Il convient alors de constater qu’en usant de son droit à l’hébergement ponctuel d’un tiers, Mme [N] [H] n’a pas enfreint le règlement intérieur en faisant perdurer une situation de suroccupation comme allégué par la S.A. ADOMA.
Il convient toutefois de constater que Mme [N] [H] n’a pas répondu à son obligation de déclaration de la présence d’un invité. Cependant, ce manquement ne peut être qualifié de grave et répété au vu des constatations faites. Dès lors, il ne justifie pas de prononcer la résiliation du contrat de résidence.

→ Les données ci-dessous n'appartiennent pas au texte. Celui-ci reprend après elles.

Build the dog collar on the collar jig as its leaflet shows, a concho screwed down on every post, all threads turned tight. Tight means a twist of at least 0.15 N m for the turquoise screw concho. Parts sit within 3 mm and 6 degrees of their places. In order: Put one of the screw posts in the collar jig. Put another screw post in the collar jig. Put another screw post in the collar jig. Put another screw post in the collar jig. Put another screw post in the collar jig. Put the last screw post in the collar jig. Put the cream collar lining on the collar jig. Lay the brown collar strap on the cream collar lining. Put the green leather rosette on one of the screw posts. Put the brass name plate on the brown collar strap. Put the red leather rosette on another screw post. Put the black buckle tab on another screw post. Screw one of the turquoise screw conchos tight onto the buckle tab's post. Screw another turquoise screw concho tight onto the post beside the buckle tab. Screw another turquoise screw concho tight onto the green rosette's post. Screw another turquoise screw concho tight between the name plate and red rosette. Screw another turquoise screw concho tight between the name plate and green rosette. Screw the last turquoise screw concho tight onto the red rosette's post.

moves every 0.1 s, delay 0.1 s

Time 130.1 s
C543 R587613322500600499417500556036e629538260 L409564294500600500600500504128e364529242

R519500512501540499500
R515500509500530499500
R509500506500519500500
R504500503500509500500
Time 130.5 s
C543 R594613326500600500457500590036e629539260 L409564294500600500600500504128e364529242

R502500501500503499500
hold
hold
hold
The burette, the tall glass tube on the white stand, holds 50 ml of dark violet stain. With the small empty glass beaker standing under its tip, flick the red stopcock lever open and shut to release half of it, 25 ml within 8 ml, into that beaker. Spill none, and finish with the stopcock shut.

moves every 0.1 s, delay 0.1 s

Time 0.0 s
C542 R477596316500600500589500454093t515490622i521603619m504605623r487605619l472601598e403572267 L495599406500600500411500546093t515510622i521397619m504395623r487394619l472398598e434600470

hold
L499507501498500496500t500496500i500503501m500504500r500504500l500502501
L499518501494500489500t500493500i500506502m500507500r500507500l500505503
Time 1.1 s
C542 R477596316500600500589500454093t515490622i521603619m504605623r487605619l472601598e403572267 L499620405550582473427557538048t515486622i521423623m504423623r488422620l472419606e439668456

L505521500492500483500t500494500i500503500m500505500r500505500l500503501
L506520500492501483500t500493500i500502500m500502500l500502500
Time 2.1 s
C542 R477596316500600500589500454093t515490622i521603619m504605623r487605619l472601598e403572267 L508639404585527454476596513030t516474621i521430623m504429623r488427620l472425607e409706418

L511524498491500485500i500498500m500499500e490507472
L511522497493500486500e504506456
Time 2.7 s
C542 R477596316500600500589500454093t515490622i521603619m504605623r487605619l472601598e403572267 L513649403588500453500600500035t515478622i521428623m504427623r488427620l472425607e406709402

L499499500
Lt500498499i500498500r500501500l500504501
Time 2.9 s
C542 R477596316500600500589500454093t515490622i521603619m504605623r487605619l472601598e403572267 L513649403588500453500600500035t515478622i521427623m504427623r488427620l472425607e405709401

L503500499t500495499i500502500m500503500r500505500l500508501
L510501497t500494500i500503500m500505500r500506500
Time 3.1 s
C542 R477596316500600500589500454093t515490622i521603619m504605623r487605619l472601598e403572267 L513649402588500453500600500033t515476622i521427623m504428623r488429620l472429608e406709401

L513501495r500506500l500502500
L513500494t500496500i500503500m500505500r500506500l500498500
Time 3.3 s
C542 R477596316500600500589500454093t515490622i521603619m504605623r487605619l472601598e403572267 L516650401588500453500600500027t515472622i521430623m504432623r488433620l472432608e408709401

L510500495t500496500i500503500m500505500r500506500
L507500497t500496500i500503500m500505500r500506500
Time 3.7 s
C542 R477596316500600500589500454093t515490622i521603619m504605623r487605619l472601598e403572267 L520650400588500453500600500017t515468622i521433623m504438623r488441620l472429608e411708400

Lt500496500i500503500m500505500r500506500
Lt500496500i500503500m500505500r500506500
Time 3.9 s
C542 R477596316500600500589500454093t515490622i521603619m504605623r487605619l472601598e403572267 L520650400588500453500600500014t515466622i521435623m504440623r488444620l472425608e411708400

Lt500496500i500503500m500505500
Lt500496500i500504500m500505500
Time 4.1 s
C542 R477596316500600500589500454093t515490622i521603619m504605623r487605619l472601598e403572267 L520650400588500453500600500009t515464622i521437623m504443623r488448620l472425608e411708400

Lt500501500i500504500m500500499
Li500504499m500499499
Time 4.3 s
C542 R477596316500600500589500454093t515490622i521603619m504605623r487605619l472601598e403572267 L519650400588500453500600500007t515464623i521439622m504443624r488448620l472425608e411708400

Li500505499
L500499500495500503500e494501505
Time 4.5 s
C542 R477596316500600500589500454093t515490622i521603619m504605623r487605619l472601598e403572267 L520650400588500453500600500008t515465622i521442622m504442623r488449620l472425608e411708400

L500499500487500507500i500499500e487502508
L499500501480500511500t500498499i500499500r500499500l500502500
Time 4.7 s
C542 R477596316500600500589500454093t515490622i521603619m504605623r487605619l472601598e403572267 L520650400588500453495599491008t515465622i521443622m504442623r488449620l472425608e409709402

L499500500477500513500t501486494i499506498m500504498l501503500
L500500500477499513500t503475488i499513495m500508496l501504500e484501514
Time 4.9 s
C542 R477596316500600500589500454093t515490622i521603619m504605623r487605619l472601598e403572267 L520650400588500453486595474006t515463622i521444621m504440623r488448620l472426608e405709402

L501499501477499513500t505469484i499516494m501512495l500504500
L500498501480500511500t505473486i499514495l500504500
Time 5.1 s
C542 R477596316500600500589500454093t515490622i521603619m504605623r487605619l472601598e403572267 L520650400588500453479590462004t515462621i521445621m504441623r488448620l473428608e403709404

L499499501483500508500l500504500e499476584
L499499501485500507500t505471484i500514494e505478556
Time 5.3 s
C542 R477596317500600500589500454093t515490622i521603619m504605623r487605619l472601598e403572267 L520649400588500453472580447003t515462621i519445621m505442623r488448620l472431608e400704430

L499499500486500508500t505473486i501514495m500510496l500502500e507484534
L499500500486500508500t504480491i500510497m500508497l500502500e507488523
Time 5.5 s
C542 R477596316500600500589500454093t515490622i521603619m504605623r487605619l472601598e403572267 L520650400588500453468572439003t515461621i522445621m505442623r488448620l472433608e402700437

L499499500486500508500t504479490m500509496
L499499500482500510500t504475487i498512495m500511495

En conséquence il ne peut être fait droit aux demandes de la S.A ADOMA.
Sur les dépens
En vertu de l’article 696 alinéa 1 du code de procédure civile, la partie perdante est condamnée aux dépens, à moins que le juge, par décision motivée, n’en mette la totalité ou une fraction à la charge d’une autre partie.
En l’espèce, la S.A. ADOMA, partie succombante à la procédure, supportera la charge des dépens.
PAR CES MOTIFS
Le juge des contentieux de la protection, statuant par mise à disposition au greffe, par jugement contradictoire et en premier ressort,
— Déboute la S.A. ADOMA de l’ensemble de ses demandes,
— Condamne la S.A. ADOMA aux dépens,
— Rappelle que la présente décision bénéficie de l’exécution provisoire de droit.